The difference is moving it to the AIL doesn't perturb the
transaction reservation waiting behaviour at all, and it's largely
indepedent on the log size, transaction reservation sizes, etc.

Logic might be:

	if the push target is approximately where the log grant tail
			pushing threshold should be; and
	if the AIL is empty or all the items in the AIL are > grant
			push threshold; and
	if we've got nothing else to do and will go to sleep

		issue a log force

i.e. I don't think we need to put any new code into the log
reservation side of things - all the triggers we need to handle this
in the AIL are already there...

> @@ -1558,8 +1563,15 @@ xlog_grant_push_ail(
>  	 * so that it doesn't change between the compare and the set.
>  	 */
>  	last_sync_lsn = atomic64_read(&log->l_last_sync_lsn);
> -	if (XFS_LSN_CMP(threshold_lsn, last_sync_lsn) > 0)
> -		threshold_lsn = last_sync_lsn;
> +	if (XFS_LSN_CMP(threshold_lsn, last_sync_lsn) > 0) {
> +		int		flushed = 0;
> +		xfs_lsn_t	force_lsn;
> +
> +		force_lsn = xlog_assign_lsn(log->l_prev_cycle,
> +					    log->l_prev_block);
> +		__xfs_log_force_lsn(log->l_mp, force_lsn, XFS_LOG_SYNC,
> +				    &flushed, true);

__xfs_log_force_lsn() takes a CIL lsn, not a log LSN, so this
doesn't work the way you thought it does. i.e. __xfs_log_force_lsn()
pushes on the CIL first, then syncs the iclog buffers.
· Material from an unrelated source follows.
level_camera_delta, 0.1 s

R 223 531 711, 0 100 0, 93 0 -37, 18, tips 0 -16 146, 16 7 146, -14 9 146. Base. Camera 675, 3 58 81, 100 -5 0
Indeed, if
this was to be used, we wouldn't even need XFS_LOG_SYNC, because all
we need to do is start the IO on all the iclog buffers, and the log
forces do that. XFS_LOG_SYNC() only waits for them all to complete,
it doesn't change the way they are written.

Largest problme with this is that the CIL flush is a blocking
operation. Same as if we just replaced this with xfs_log_force(0)
to just push the CIL and the iclogs to disk...

Cheers,

Dave.
-- 
Dave Chinner
david@fromorbit.com